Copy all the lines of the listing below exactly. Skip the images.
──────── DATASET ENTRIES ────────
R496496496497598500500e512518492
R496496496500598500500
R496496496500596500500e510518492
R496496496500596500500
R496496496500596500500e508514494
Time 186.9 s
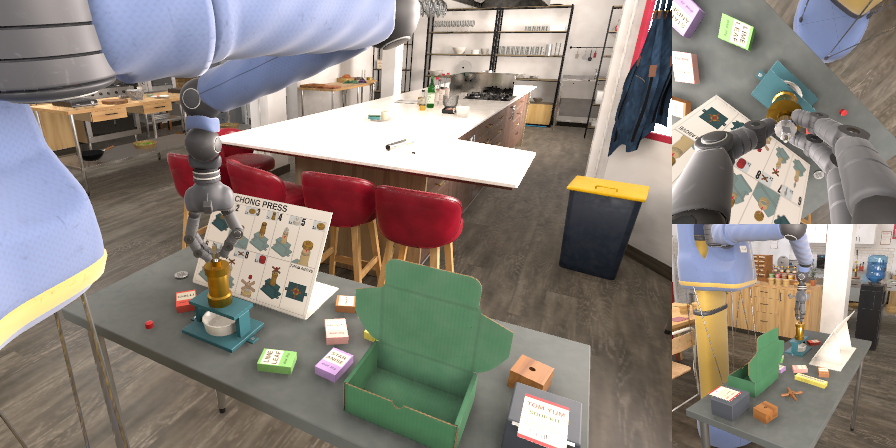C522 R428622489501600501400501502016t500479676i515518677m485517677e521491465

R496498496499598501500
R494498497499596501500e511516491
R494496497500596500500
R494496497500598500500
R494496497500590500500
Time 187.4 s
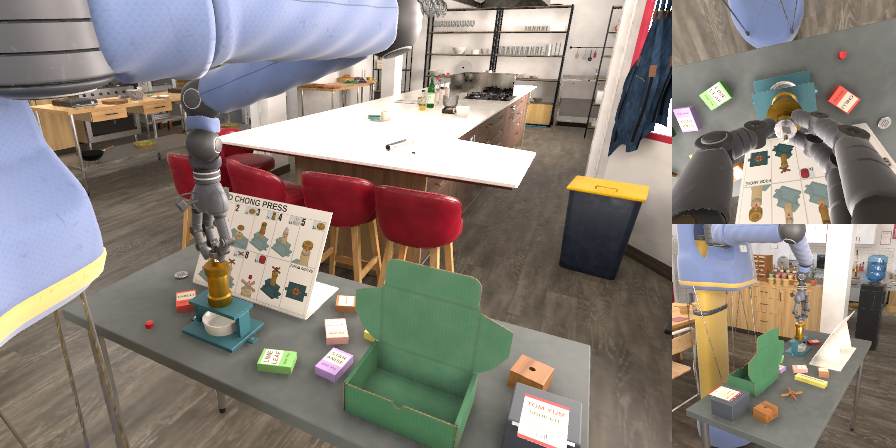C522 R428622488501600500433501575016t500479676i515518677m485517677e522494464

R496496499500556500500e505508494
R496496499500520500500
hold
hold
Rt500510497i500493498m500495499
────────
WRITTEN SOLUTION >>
R496496496497598500500e512518492
R496496496500598500500
R496496496500596500500e510518492
R496496496500596500500
R496496496500596500500e508514494
Time 186.9 s
C522 R428622489501600501400501502016t500479676i515518677m485517677e521491465

R496498496499598501500
R494498497499596501500e511516491
R494496497500596500500
R494496497500598500500
R494496497500590500500
Time 187.4 s
C522 R428622488501600500433501575016t500479676i515518677m485517677e522494464

R496496499500556500500e505508494
R496496499500520500500
hold
hold
Rt500510497i500493498m500495499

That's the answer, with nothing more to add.